I quickly found myself longing for less yakety-yak and more visual storytelling – only for another dictum, “careful what you wish for,” to start ringing in my head. In one dramatic scene Sam stares at a jar of honey and pushes it off the kitchen bench, as if to say: my life has been smashed to pieces – a moment so symbolically loaded they put it on the trailer. During another Sam smashes framed family photos with a broomstick, and yes – they put that one on the trailer too.
Meanwhile, Penguin stays busy charming the characters and the audience, softening Sam’s hardened heart and embedding herself into the family’s routines – pottering around the home, stealing a teabag from a mug and generally behaving like a loveable little scamp.
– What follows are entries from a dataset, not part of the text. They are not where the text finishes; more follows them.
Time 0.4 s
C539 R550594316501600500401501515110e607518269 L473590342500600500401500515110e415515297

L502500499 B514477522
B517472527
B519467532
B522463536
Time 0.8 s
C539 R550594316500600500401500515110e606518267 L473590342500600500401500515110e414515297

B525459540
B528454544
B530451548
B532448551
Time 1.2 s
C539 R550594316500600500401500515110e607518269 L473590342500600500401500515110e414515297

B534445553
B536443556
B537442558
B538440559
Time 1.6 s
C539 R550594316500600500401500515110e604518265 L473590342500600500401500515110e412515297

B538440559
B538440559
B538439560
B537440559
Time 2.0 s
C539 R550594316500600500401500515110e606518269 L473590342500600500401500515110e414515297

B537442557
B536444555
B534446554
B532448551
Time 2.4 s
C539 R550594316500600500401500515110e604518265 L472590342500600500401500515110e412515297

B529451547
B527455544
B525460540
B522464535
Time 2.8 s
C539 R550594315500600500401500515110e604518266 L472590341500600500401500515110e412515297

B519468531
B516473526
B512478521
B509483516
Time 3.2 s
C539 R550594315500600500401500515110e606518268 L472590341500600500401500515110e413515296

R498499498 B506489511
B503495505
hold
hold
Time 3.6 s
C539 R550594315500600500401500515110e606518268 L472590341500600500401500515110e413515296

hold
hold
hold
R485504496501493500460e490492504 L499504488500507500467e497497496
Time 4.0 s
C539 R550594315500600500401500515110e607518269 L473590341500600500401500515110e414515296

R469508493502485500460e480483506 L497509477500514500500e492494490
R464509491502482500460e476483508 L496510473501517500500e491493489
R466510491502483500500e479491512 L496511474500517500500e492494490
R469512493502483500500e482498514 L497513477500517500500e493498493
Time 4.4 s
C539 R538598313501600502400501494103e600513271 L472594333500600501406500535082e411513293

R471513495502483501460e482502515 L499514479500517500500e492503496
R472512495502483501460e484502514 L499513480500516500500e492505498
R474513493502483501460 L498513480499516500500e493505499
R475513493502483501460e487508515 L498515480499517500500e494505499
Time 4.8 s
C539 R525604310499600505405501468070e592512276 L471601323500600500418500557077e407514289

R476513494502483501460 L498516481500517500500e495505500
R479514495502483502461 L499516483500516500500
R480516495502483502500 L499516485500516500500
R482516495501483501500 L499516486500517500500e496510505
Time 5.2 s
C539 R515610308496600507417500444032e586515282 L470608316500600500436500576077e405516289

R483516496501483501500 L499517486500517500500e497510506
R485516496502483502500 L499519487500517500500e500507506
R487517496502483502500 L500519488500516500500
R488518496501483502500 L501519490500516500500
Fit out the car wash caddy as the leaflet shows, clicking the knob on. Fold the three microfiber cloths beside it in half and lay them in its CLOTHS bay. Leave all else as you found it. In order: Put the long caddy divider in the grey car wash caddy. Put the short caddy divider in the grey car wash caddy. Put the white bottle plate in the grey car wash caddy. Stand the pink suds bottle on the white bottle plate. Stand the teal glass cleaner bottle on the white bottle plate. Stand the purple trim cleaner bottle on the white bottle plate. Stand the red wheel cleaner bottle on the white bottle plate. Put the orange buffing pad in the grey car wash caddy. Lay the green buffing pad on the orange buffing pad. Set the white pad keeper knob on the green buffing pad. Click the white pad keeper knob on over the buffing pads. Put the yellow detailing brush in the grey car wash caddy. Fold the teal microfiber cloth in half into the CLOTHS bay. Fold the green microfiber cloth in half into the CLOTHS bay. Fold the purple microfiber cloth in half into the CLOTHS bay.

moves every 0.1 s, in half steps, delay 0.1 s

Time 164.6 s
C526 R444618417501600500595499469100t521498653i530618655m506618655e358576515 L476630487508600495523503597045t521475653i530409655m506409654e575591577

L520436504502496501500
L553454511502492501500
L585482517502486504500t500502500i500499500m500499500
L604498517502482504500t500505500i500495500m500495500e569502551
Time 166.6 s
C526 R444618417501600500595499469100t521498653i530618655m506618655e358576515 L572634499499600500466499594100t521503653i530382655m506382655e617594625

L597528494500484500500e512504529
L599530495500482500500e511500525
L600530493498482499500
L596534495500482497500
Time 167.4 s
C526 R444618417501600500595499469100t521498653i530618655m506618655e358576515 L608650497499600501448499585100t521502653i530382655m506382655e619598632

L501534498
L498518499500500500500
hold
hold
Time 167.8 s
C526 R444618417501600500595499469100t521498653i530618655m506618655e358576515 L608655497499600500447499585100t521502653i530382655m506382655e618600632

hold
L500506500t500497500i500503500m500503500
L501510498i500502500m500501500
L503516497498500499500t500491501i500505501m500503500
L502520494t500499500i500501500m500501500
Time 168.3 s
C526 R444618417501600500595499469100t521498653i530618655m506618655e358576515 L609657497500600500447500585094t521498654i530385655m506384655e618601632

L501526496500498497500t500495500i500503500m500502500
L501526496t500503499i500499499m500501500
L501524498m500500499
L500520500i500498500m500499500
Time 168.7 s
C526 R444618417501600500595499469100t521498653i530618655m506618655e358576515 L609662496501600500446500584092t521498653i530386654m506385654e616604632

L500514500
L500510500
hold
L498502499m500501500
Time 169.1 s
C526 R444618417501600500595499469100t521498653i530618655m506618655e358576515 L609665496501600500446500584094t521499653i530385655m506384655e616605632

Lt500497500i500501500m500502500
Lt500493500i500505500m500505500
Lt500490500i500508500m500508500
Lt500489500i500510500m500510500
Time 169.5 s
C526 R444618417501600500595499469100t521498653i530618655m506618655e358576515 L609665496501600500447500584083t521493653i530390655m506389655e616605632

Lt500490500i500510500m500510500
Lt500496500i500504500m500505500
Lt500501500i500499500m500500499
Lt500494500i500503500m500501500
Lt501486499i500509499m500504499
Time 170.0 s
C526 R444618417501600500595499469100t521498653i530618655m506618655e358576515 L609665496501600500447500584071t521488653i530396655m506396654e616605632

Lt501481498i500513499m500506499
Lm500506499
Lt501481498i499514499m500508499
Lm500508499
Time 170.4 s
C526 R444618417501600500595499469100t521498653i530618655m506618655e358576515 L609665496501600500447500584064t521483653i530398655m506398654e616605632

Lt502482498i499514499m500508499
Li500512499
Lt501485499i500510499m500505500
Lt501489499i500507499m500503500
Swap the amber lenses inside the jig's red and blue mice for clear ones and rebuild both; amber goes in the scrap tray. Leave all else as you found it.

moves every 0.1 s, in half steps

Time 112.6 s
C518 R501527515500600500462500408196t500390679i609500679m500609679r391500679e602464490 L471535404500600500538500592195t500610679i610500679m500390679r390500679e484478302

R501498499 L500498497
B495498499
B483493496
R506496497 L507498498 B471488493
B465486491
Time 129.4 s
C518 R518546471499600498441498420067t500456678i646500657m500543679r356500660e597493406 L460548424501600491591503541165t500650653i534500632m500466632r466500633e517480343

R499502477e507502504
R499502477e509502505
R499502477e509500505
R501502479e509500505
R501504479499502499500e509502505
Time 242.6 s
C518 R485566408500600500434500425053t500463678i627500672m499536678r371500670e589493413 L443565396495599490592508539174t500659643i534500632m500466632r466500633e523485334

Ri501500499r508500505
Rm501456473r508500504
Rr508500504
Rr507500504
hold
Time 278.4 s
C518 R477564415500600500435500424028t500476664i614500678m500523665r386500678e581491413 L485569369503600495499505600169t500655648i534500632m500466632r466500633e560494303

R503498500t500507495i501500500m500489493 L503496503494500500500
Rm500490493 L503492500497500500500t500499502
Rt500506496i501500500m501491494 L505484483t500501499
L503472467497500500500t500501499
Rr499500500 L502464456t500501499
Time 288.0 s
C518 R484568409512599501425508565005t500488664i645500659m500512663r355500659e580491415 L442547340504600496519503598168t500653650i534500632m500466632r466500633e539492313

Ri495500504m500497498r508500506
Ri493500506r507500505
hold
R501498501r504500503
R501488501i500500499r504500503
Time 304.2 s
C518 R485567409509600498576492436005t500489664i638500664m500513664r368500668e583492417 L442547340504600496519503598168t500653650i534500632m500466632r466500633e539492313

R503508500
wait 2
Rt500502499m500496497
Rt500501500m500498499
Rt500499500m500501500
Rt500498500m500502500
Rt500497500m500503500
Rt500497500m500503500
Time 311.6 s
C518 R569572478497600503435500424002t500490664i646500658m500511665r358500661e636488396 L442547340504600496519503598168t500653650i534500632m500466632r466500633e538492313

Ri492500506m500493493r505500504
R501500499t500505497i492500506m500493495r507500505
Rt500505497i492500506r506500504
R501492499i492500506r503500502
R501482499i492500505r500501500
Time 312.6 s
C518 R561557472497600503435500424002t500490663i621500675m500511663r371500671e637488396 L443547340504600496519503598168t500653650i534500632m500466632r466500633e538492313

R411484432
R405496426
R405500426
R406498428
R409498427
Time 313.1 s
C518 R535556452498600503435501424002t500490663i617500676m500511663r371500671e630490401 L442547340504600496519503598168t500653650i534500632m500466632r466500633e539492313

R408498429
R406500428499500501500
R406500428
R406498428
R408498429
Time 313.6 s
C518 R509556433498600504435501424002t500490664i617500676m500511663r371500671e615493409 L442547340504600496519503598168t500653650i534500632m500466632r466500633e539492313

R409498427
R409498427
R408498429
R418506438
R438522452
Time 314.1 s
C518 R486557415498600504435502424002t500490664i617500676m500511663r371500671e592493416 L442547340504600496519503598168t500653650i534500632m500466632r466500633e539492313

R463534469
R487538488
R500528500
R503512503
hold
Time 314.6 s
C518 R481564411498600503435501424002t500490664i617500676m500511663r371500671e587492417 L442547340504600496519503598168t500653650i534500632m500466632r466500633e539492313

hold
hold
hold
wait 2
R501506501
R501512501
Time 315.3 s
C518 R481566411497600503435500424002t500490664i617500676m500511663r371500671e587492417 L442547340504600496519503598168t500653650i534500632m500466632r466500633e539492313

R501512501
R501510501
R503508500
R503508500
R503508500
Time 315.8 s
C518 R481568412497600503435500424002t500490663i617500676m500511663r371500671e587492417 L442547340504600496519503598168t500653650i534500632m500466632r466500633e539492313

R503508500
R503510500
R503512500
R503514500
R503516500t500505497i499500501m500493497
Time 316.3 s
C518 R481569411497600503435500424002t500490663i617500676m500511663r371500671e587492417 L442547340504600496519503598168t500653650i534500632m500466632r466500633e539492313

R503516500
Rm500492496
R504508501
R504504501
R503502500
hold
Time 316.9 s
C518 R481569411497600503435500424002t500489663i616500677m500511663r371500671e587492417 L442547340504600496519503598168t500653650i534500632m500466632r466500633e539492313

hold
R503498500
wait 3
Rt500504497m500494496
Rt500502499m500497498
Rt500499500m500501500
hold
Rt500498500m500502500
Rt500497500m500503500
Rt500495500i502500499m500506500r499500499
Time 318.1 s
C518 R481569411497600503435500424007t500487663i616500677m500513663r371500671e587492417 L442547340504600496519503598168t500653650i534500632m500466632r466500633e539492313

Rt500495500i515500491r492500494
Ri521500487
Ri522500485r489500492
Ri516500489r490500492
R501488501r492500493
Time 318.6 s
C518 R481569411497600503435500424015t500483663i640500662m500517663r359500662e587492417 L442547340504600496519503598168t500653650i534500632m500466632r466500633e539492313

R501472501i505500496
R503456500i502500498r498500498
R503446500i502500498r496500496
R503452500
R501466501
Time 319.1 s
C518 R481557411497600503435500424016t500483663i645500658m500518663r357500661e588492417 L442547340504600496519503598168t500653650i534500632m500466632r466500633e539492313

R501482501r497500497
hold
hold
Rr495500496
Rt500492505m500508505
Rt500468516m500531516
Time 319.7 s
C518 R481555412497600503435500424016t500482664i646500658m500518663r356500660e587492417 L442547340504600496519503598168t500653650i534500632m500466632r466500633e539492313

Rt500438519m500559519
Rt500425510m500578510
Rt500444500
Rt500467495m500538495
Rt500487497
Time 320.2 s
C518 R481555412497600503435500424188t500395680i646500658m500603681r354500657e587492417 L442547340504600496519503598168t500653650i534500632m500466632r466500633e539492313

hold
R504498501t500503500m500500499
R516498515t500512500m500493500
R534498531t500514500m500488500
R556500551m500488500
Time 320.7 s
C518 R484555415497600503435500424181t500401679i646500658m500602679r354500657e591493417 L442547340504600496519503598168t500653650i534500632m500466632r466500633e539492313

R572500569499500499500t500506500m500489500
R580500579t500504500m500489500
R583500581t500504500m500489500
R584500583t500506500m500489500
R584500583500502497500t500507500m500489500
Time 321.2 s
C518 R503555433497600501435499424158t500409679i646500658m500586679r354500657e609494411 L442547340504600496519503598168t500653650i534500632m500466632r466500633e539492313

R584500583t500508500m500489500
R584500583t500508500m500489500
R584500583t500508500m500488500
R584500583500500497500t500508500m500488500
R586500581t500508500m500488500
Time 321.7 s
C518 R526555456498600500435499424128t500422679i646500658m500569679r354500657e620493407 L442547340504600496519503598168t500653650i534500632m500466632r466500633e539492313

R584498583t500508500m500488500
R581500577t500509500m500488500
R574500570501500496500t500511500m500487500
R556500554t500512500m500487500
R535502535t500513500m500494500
The way the bird (several were used during production) is integrated into various scenes – as if it really were a member of the family – is exceptionally well done: props to magpie trainer Paul Mander, who was assisted with modestly used and seamlessly integrated CGI.
When Penguin finds herself in a traumatic situation, I discovered myself more emotionally involved than I thought, genuinely concerned for her safety – well aware that Australian cinema has a reputation for killing off animals (particularly dogs: Mad Max 2, Red Dog, Snowtown, I’m looking at you). I felt more invested in Sam’s journey in the second half too, when she takes up kayaking and Watts’ strong, solemn performance is afforded more space to breathe.
But every once in a while Ivin did something to make me question his motives. Take for example a shot late in the piece, in which Sam looks ahead and imagines herself – smiling, upright and walking happily – beaming back at her. This image comes dangerously close to endorsing outdated and offensive views of disability: particularly the idea that a person isn’t “complete” unless they look and move like the majority.
By this point shouldn’t the film be more interested in the person Sam has become, rather than who she once was? A postscript informs us that Bloom went on to achieve numerous sporting distinctions, as if this were nothing more than a small thing to bung on at the end. It is a final confirmation that Penguin Bloom, while heartening, is more about loss than rebirth. There is a great, moving story to tell about the real Sam Bloom – but this film only gets part of the way there.